Значительная часть сельского населения африканских стран до сих пор ведет в основном самообеспечивающее (автаркическое) хозяйство. И в деньгах особой нужды (за исключением налогообложения и контактов с административными органами) не испытывает. Я смог в этом убедиться в 1994 году, когда в связи с девальвацией вдвое местного франка (функционирующего в 14 странах Западной и Экваториальной Африки) по отношению к собственно французскому цены автоматически удвоились. Власти с беспокойством ожидали социальных волнений по этому поводу и с трудом сдерживали рост цен на хлеб. Однако все прошло на удивление гладко. Как потом объяснили мне здешние социологи, примерно 85% населения либо вообще не знали о девальвации, либо отнеслись к этому известию равнодушно, так как их традиционный образ жизни данный процесс сколь-нибудь существенно не затронул.
Так что каури, а возможно, и киси еще не стали исключительно детскими игрушками.

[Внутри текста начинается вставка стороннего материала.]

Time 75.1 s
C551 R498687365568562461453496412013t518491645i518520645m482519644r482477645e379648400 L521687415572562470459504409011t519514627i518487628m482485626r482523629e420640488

И хотя в «большой» национальной и тем более региональной экономике их роль ничтожна, на отдаленных от городов и дорог маленьких деревенских рынках они все еще в ходу. К тому же для многих африканцев каури и киси психологически ближе, роднее, привычнее, чем анонимные замусоленные бумажки с непонятными неграмотному человеку из деревни словами на иноземном языке и полустершиеся металлические кругляши, больше похожие на пуговицы форменной одежды швейцаров в принципе недоступных, да и не нужных ему столичных ресторанов. Все это – другой мир, другая цивилизация, и хотя обе расположены на одной земле, они пока скорее соседствуют, нежели взаимодействуют.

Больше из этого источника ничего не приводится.